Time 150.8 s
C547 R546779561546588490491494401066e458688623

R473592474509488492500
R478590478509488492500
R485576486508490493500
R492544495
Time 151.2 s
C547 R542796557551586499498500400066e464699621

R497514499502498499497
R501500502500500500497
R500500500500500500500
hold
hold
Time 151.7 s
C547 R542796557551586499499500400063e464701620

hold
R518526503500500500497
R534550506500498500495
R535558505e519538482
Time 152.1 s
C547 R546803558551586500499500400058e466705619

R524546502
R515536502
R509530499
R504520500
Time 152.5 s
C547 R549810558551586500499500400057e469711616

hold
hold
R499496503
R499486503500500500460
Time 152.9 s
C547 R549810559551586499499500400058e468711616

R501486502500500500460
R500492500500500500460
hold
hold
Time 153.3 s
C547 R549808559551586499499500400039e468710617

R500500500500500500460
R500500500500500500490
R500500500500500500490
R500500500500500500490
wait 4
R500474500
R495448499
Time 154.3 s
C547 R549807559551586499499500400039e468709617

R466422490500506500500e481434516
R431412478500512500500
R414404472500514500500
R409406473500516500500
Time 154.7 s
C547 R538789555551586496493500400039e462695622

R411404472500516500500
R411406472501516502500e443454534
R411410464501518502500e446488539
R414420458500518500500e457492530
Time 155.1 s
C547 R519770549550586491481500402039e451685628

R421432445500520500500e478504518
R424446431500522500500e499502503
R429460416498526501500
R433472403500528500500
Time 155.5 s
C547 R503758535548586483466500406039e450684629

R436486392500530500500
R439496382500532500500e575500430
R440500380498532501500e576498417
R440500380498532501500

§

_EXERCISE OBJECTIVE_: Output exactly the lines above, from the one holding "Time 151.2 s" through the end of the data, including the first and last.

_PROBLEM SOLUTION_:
Time 151.2 s
C547 R542796557551586499498500400066e464699621

R497514499502498499497
R501500502500500500497
R500500500500500500500
hold
hold
Time 151.7 s
C547 R542796557551586499499500400063e464701620

hold
R518526503500500500497
R534550506500498500495
R535558505e519538482
Time 152.1 s
C547 R546803558551586500499500400058e466705619

R524546502
R515536502
R509530499
R504520500
Time 152.5 s
C547 R549810558551586500499500400057e469711616

hold
hold
R499496503
R499486503500500500460
Time 152.9 s
C547 R549810559551586499499500400058e468711616

R501486502500500500460
R500492500500500500460
hold
hold
Time 153.3 s
C547 R549808559551586499499500400039e468710617

R500500500500500500460
R500500500500500500490
R500500500500500500490
R500500500500500500490
wait 4
R500474500
R495448499
Time 154.3 s
C547 R549807559551586499499500400039e468709617

R466422490500506500500e481434516
R431412478500512500500
R414404472500514500500
R409406473500516500500
Time 154.7 s
C547 R538789555551586496493500400039e462695622

R411404472500516500500
R411406472501516502500e443454534
R411410464501518502500e446488539
R414420458500518500500e457492530
Time 155.1 s
C547 R519770549550586491481500402039e451685628

R421432445500520500500e478504518
R424446431500522500500e499502503
R429460416498526501500
R433472403500528500500
Time 155.5 s
C547 R503758535548586483466500406039e450684629

R436486392500530500500
R439496382500532500500e575500430
R440500380498532501500e576498417
R440500380498532501500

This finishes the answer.